Degree of coupling and efficiency of energy converters far-from-equilibrium
Hadrien Vroylandt, David Lacoste, Gatien Verley

TL;DR
This paper introduces a new matrix framework to analyze the efficiency of energy converters far from equilibrium, establishing universal bounds and trade-offs based on coupling degrees, with applications to heat converters and molecular motors.
Contribution
It generalizes the Onsager matrix to non-equilibrium states, enabling efficiency bounds and power-efficiency trade-offs far from equilibrium.
Findings
Universal efficiency bounds depending on coupling degree.
New power-efficiency trade-offs surpass previous uncertainty relation limits.

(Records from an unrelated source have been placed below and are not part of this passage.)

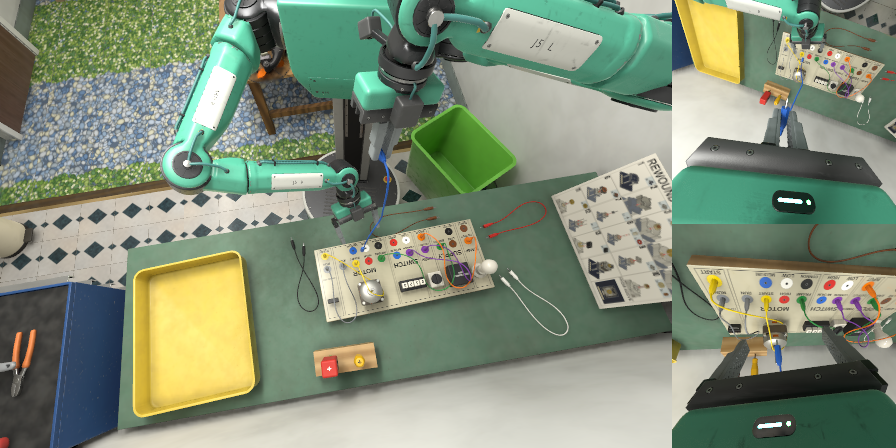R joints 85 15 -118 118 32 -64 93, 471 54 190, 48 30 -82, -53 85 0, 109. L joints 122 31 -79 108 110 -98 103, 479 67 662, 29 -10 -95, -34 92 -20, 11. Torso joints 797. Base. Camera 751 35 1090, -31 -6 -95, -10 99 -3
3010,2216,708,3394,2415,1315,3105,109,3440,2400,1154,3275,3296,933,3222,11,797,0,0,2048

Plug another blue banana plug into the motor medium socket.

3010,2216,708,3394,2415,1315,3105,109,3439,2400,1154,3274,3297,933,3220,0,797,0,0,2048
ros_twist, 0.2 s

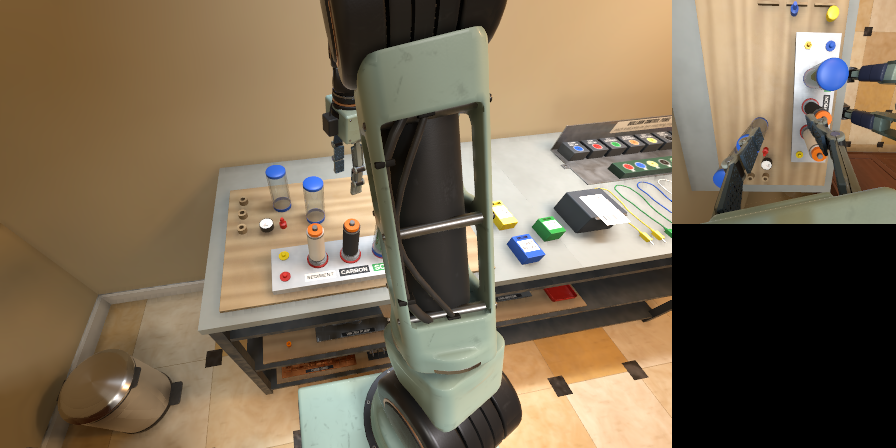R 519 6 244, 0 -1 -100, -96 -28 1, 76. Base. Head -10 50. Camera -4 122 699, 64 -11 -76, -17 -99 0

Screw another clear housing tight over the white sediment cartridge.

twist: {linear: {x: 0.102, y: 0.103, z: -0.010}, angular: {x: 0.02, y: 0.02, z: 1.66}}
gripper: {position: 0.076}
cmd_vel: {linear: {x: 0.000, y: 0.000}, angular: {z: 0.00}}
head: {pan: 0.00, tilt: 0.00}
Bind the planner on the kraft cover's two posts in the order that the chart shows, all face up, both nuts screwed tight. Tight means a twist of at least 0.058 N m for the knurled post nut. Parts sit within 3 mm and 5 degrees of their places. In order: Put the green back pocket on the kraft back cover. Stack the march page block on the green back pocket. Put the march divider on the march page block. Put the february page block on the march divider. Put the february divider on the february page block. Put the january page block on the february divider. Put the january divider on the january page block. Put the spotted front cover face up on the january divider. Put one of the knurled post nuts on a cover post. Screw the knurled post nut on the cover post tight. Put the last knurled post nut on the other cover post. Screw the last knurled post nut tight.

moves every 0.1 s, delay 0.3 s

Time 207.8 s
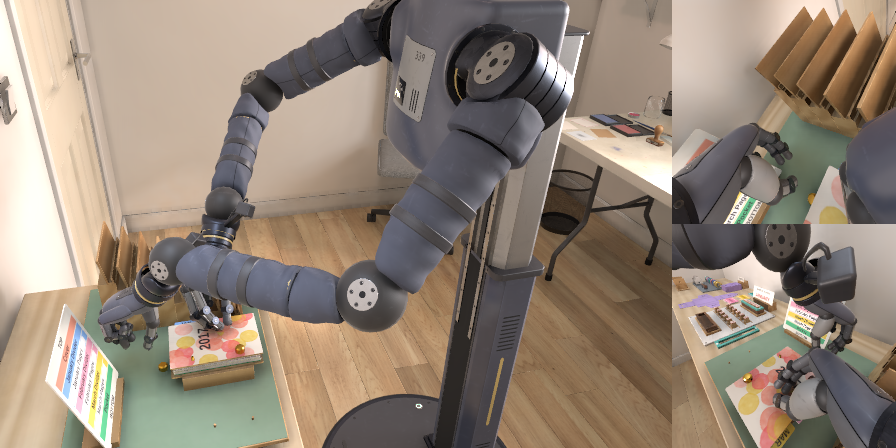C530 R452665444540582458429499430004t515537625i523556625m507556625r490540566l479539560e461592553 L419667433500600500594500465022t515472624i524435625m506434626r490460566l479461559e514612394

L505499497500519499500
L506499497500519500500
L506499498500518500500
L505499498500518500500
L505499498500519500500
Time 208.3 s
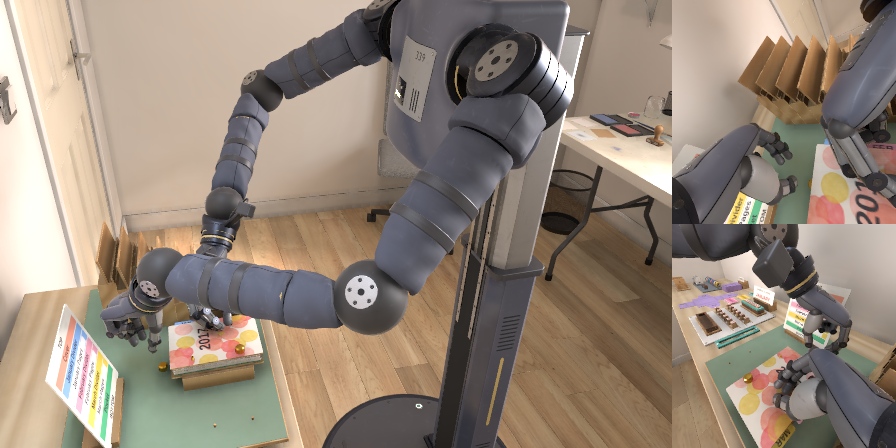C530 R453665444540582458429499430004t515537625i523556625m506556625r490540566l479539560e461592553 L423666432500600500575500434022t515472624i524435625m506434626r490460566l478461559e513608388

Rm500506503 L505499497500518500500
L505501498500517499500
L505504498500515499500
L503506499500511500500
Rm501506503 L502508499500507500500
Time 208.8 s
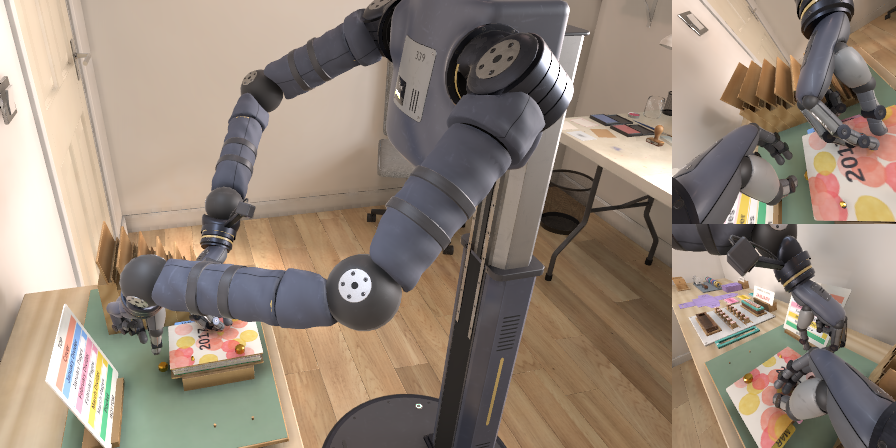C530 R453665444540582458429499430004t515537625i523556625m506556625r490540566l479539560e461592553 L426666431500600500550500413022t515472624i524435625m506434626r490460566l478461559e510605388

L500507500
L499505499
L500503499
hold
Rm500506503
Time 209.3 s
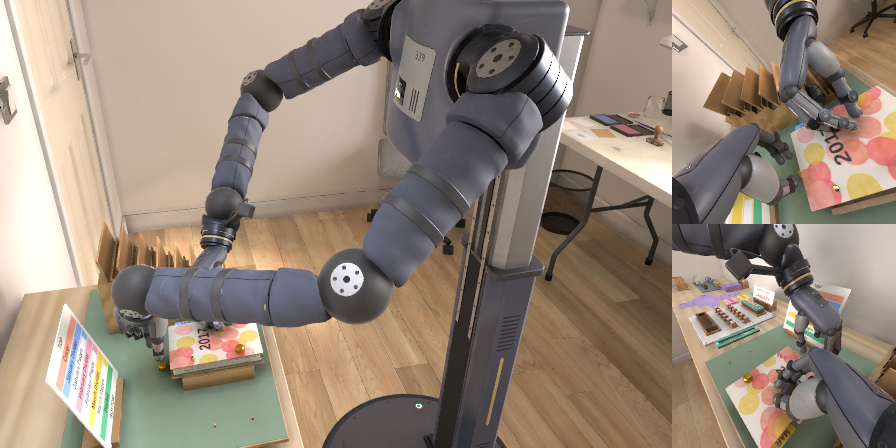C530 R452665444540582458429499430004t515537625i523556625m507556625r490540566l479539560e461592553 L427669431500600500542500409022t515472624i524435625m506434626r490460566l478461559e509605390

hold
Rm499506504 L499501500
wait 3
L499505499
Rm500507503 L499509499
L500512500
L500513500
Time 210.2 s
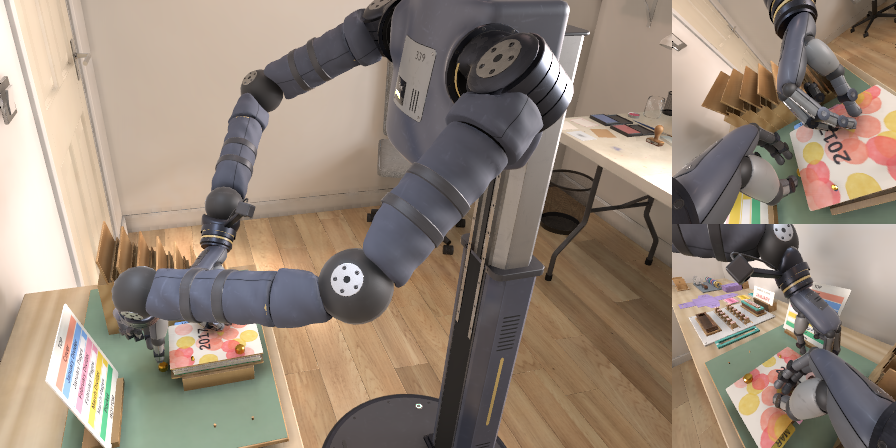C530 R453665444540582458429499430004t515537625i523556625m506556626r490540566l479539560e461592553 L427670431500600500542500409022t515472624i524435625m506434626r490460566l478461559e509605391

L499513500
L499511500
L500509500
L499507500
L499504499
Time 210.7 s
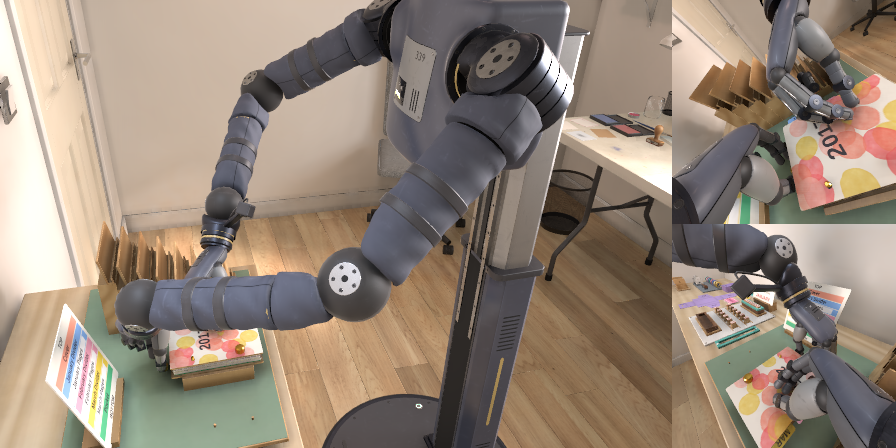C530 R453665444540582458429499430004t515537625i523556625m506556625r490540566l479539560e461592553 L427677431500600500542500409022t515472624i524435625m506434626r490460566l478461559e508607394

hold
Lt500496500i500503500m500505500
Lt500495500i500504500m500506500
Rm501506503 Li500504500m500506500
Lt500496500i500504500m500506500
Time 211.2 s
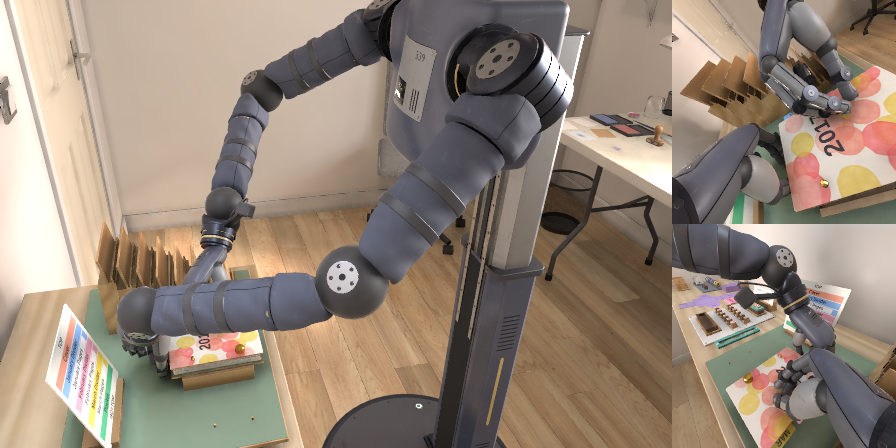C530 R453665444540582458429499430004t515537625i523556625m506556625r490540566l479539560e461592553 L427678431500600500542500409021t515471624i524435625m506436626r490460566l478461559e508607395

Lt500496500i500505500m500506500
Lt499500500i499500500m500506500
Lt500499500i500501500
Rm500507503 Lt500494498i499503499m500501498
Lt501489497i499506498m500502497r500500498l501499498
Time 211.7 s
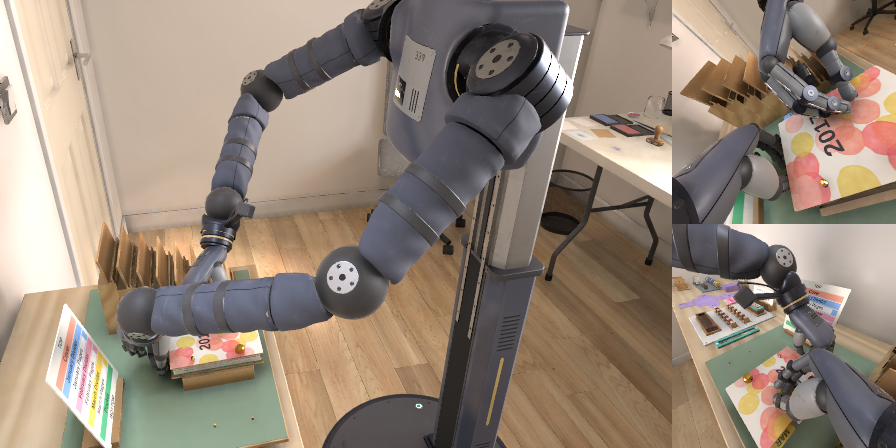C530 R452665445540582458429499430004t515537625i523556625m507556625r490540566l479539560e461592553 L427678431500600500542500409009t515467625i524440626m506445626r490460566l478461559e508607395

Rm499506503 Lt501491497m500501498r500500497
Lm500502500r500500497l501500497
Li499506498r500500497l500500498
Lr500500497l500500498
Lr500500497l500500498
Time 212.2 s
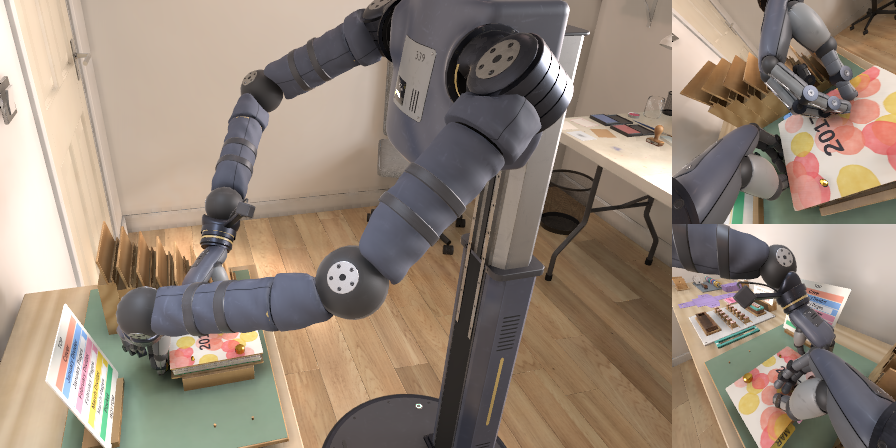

Applications demonstrated on heat converters and molecular motor models.
Abstract
In this paper, we introduce a real symmetric and positive semi-definite matrix, which we call the non-equilibrium conductance matrix, and which generalizes the Onsager response matrix for a system in a non-equilibrium stationary state. We then express the thermodynamic efficiency in terms of the coefficients of this matrix using a parametrization similar to the one used near equilibrium. This framework, then valid arbitrarily far from equilibrium allows to set bounds on the thermodynamic efficiency by a universal function depending only on the degree of coupling between input and output currents. It also leads to new general power-efficiency trade-offs valid for macroscopic machines that are compared to trade-offs previously obtained from uncertainty relations. We illustrate our results on an unicycle heat to heat converter and on a discrete model of molecular motor.